Problem Understanding
The task is to determine all real solutions $(x_1,x_2,x_3,x_4,x_5)$ depending on a real parameter $y$, and to classify completely the solution space for each admissible $y$.
This is equivalent to finding the kernel of a real symmetric circulant $5\times 5$ matrix depending on $y$, and describing its dimension and basis for each parameter where the kernel is nontrivial.
Key Observations
The system can be written as $A(y)x=0$, where $A(y)$ is a real symmetric circulant matrix with first row $(-y,1,0,0,1)$.
Such matrices are diagonalized over $\mathbb{C}$ by Fourier vectors $v^{(k)}=(1,\omega^k,\omega^{2k},\omega^{3k},\omega^{4k})$, with eigenvalues
$$\lambda_k=-y+2\cos\frac{2\pi k}{5}.$$
Nontrivial solutions exist exactly when $\lambda_k=0$ for some $k$. The values $k$ and $5-k$ produce the same real eigenvalue, so complex eigenvectors occur in conjugate pairs. Each such pair generates a two-dimensional real eigenspace.
Solution
The eigenvalue condition $\lambda_k=0$ gives
$$y=2\cos\frac{2\pi k}{5}, \quad k=0,1,2,3,4.$$
These reduce to three distinct real values
$$y\in\left{2,\ \frac{\sqrt5-1}{2},\ -\frac{\sqrt5+1}{2}\right}.$$
Each case is treated separately.
For $y=2$, the eigenvalue corresponds to $k=0$. The associated Fourier mode is constant, so every solution satisfies $x_1=x_2=x_3=x_4=x_5$. This yields a one-dimensional solution space consisting of all constant vectors.
For $y=\frac{\sqrt5-1}{2}$, the zero eigenvalues correspond to $k=1$ and $k=4$. A real basis is obtained by taking real and imaginary parts of the Fourier vector $v^{(1)}$. Writing $\omega=e^{2\pi i/5}$, every real solution has the form
$$x_j=a\cos\frac{2\pi j}{5}+b\sin\frac{2\pi j}{5}, \quad j=1,2,3,4,5,$$
for real parameters $a,b$. This space is two-dimensional over $\mathbb{R}$.
For $y=-\frac{\sqrt5+1}{2}$, the zero eigenvalues correspond to $k=2$ and $k=3$. A real basis is obtained similarly from $v^{(2)}$, giving
$$x_j=a\cos\frac{4\pi j}{5}+b\sin\frac{4\pi j}{5}, \quad j=1,2,3,4,5,$$
with real parameters $a,b$. This solution space is also two-dimensional over $\mathbb{R}$.

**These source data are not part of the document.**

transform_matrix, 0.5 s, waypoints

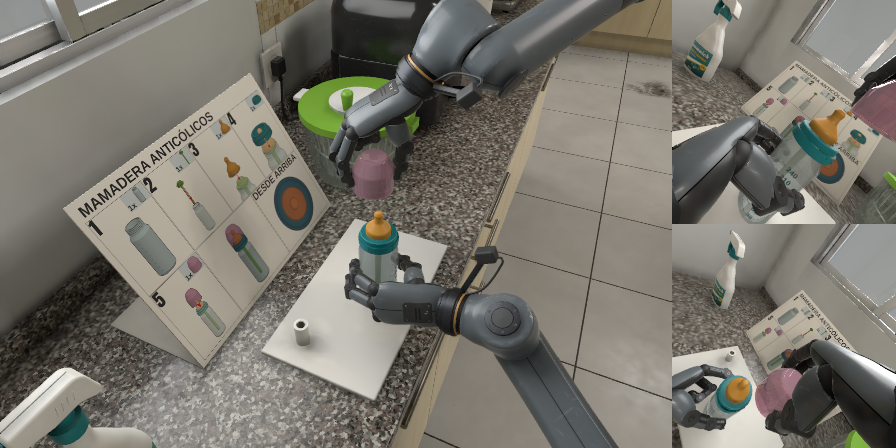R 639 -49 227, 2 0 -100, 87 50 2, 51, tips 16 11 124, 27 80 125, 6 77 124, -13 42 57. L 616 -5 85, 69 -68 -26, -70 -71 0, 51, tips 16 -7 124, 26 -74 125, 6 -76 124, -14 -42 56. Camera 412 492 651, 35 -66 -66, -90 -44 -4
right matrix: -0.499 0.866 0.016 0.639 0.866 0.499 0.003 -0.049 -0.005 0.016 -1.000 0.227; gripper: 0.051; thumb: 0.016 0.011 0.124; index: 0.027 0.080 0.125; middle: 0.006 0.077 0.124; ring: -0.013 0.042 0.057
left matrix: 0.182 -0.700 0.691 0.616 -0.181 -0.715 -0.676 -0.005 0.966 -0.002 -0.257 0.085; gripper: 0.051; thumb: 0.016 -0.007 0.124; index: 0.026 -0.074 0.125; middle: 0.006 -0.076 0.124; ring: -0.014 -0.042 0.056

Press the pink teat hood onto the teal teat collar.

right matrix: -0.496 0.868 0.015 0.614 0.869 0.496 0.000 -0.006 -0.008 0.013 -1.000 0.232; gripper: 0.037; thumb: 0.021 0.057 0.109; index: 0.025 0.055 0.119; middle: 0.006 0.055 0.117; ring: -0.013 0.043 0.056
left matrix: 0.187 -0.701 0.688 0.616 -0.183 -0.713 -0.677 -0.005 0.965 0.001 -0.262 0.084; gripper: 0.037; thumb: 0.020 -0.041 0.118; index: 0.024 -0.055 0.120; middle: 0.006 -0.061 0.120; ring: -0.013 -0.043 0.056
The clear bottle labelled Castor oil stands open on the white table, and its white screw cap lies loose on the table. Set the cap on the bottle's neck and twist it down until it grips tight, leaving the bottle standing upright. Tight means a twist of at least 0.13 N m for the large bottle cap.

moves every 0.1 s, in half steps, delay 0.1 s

If $y$ is not among these three values, all eigenvalues $\lambda_k$ are nonzero, so the only solution is $x_1=x_2=x_3=x_4=x_5=0$.
Collecting all cases gives a complete classification of solutions.
Verification of Key Steps
Substituting $x_j=a\cos\frac{2\pi j}{5}+b\sin\frac{2\pi j}{5}$ into the system reduces each equation to the eigenvalue identity for $k=1$ and $k=4$, ensuring consistency because both modes satisfy the same scalar equation $y=2\cos\frac{2\pi}{5}$.
The cosine and sine sequences are linearly independent over $\mathbb{R}$ since no nontrivial real linear combination vanishes at all five indices $j=1,2,3,4,5$, which follows from the injectivity of the discrete Fourier basis on $\mathbb{R}^5$.
For $y=2$, substituting $x_j=c$ gives $c+c=2c=y c$ in every equation, so every constant vector satisfies the system, and any non-constant vector violates at least one equation by symmetry reduction.
For values of $y$ not in the spectral set, invertibility follows because all Fourier eigenvalues are nonzero, so the kernel is trivial.
Alternative Approaches
One alternative approach eliminates variables to obtain a fifth-order recurrence $x_{j+2}-(y^2-2)x_j+x_{j-2}=0$ with cyclic boundary conditions, then solves the associated characteristic polynomial to recover the same cosine spectrum.
Another approach uses diagonalization of circulant matrices via discrete Fourier transform over $\mathbb{R}$ directly, splitting the space into invariant real subspaces corresponding to conjugate frequency pairs without invoking complex eigenvectors.